SQL vs NOSQL read performance
Preface
As part of recent efforts to learn more about databases, I've been trying to wrap my head around the different scenarios of when and when not to use relation or non-relational (document based - Mongo, Cassandra, DynamoDB) data stores.
Without thinking too much about horizontally scaling the databases (that's another can of worms), I had a very naive questions about comparing the two different database types.
- What is the
readperformance?
We're not concerned about:
- Horizontally scaling, so no sharding, replication, etc.
- Referential integrity, ACID, or the inherent benefits that a SQL database would provide
Basically: If we were only concerned about how fast a read is from the database, how long would it take?
Using Python, we're able to run some very simple tests.
PostgreSQL
- Set up our relational schema
cursor.execute(
"""
CREATE TABLE LOCATIONS (
location_id BIGSERIAL PRIMARY KEY,
area TEXT
);
CREATE TABLE USERS (
user_id BIGSERIAL PRIMARY KEY,
first_name TEXT,
last_name TEXT,
location_id BIGINT REFERENCES LOCATIONS(location_id)
);
CREATE TABLE ORDERS (
order_id BIGSERIAL PRIMARY KEY,
amount INTEGER,
user_id BIGINT REFERENCES USERS(user_id),
description TEXT
);
"""- Inserting
100_000locations,1_000_000users, and1_000_000orders
NUM_LOCATIONS = 100_000
location_values = [('Foo',) for _ in range(NUM_LOCATIONS)]
cursor.executemany(
f"INSERT INTO LOCATIONS (area) VALUES (%s);"
, location_values
)
NUM_USERS = 1_000_000
users_values = [
('Foo', 'Foo', random.randint(1, NUM_LOCATIONS))
for _ in range(NUM_USERS)
]
cursor.executemany(
f"INSERT INTO USERS (first_name, last_name, location_id) VALUES (%s, %s, %s)",
users_values
)
NUM_ORDERS = 1_000_000
orders_values = [
(10_000, random.randint(1, NUM_USERS), 'Foo')
for _ in range(NUM_ORDERS)
]
cursor.executemany(
f"INSERT INTO ORDERS (amount, user_id, description) VALUES (%s, %s, %s)",
orders_values
)- Running our queries
We are joining all 3 tables since we want to mimic some realistic workloads
cursor.execute(
"""
SELECT * FROM
ORDERS JOIN USERS using (user_id)
JOIN LOCATIONS using (location_id)
WHERE location_id = 50000
"""
)
Our code above takes 0.05799816595390439 seconds to run. Decently fast, considering it's
an indexed lookup involving a primary key.
What about a non-indexed lookup?
cursor.execute(
"""
SELECT * FROM
ORDERS JOIN USERS using (user_id)
JOIN LOCATIONS using (location_id)
WHERE area = 'Foo'
"""
)Now, this takes 0.9050237080082297 seconds to run. A lot slower, but it shows off the power of indexes
in the previous example.
cursor.execute(
"""
SELECT * FROM
ORDERS JOIN USERS using (user_id)
JOIN LOCATIONS using (location_id)
"""
)If we want to pull out all the rows for some crazy reason, it'll take 1.3498550418298692 seconds to run.
MongoDB
For Mongo, we're keeping to the same data, except that we don't have a relational schema now.

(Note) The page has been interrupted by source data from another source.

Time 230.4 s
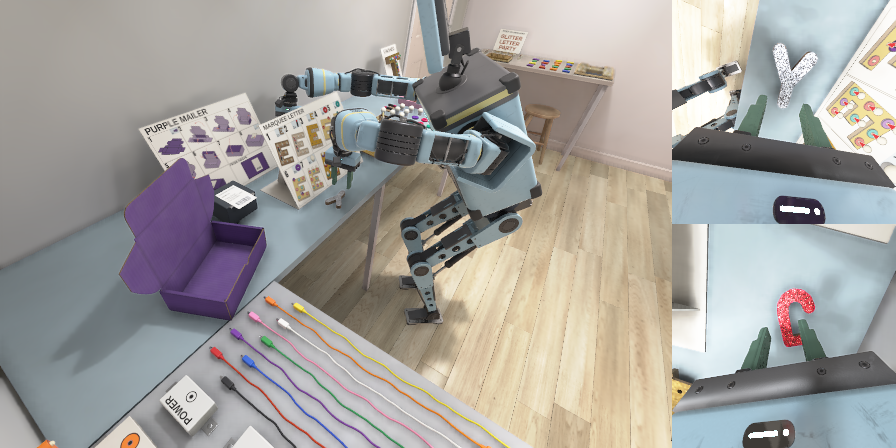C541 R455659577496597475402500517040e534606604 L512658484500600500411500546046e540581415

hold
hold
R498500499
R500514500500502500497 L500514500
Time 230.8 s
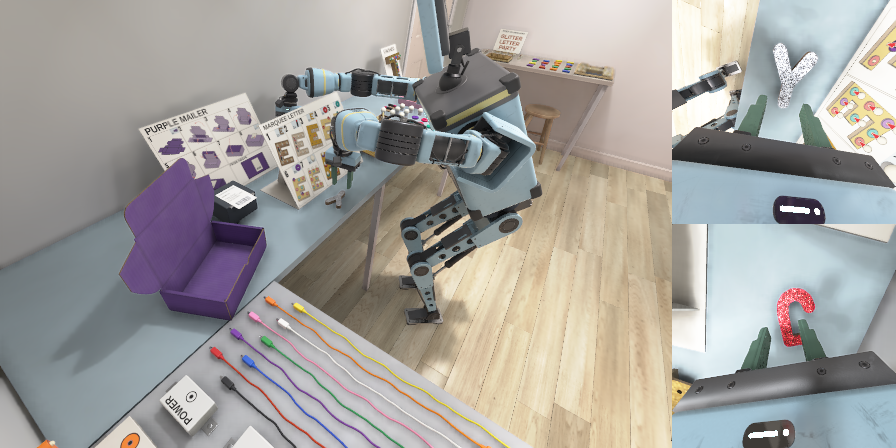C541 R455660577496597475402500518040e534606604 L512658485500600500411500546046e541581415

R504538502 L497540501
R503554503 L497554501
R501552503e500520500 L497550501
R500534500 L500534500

- Insert data into collection
NUM_ROWS = 1_000_000
data = [
{
'locations_id': i,
'area': random.choice(random_words),
'user_id': i,
'first_name': 'Foo',
'last_name': 'Foo',
'order_id': i,
'amount': 10_000,
'description': 'Foo'
} for i in range(1, NUM_ROWS + 1)
]
collection.insert_many(data)- Run our queries
collection.find({'location_id': 500_000})Searching by a monotonic id is really fast. 0.000050459057092666626 seconds.
collection.find({'area': 'Foo'})Searching by a categorical field is even faster. 0.000014375196769833565 seconds!
Conclusion
In this very naive comparison, we can see that for very simple read operations, Mongo is much faster than PostgreSQL.
Even when timing the write operations, Mongo still comes out ahead.
This is not to say that Mongo is always better than Postgres or a SQL database - the tradeoff is losing the benefits of a relational database, such as referential integrity, or ACID compliance. Postgres also has a JSONB datatype, which allows for some of the flexibility that Mongo provides when handling non-relational data.
This gave me a better understanding of the tradeoffs between the two types of databases - if we are running an application at an incredible scale, with very very high read/write operations per second on the database, we might not care about the relational integrity of the data, and would prefer the speed of a document-oriented database instead.
I would love to work on such a system in the future, and come back with practical experience and opinions on the matter.